Category: Transplantation

  • 2102 Transplantation: Clinical


  • Jaiswal, Shikha, University of Cincinnati, Cincinnati, Ohio, United States
  • Govil, Amit, University of Cincinnati, Cincinnati, Ohio, United States
  • Patel, Niralee, University of Cincinnati, Cincinnati, Ohio, United States
  • Zimmermann, Nives, University of Cincinnati, Cincinnati, Ohio, United States
  • Cuffy, Madison, University of Cincinnati, Cincinnati, Ohio, United States
  • Anand, Manish, University of Cincinnati, Cincinnati, Ohio, United States

KS post Kidney transplantation can develop due to reactivation of recipient latent HHV8 infection, or donor acquired HHV8 infection. We describe a rare case of Donor derived HHV8 related KS involving the allograft, presenting as Acute kidney Injury.

Case Description

54-year-old female underwent kidney transplant from HCV positive deceased donor. Immunosuppression(IS) included Thymoglobulin followed by tacrolimus and mycophenolate (MMF). She was successfully treated for Donor-derived HCV infection with Sofosbuvir/Velpatasvir. Baseline serum creatinine was 1.4 mg/dl.
She developed CMV Viremia that responded well to reduced IS and valganciclovir. However, creatinine increased to 2.3mg/dl, and transplant biopsy was done to rule out rejection.
It showed foci of vascular proliferation, prominent mitoses, atypical cells with enlarged nuclei (Fig 1) and positive Immunostain for HHV8 (Fig2) indicating KS.
Her MMF was switched to Everolimus. She had no cutaneous lesions on exam and has been referred to Oncology.
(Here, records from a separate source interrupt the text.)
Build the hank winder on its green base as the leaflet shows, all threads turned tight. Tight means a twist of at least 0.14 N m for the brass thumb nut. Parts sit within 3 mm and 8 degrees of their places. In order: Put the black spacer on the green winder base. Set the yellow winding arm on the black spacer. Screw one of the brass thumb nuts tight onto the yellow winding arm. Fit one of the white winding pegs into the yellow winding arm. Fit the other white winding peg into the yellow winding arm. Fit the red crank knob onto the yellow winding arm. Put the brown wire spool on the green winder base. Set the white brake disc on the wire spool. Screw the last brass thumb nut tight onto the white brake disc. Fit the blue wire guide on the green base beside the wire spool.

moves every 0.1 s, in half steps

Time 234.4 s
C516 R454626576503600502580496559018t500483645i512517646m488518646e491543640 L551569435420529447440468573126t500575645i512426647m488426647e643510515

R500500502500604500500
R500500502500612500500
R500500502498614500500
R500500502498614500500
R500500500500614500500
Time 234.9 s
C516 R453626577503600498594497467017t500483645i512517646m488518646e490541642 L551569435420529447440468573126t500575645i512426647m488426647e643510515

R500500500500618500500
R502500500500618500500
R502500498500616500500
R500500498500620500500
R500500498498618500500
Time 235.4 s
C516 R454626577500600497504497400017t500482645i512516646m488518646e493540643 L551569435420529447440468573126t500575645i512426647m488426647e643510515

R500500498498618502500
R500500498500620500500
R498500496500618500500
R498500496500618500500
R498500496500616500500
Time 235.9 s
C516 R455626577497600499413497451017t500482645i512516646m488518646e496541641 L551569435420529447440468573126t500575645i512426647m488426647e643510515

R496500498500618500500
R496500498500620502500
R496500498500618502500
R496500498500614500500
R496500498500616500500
Increasing proportion of PHS high risk organ recipients are at risk for HHV8 infection and KS. To our knowledge only 8 cases of KS involving renal allograft have been described, with only 2 derived from HCV positive donors. With limited pre transplant testing of donors for HHV 8 infection, close monitoring of recipients with PHS high risk organs for KS is suggested.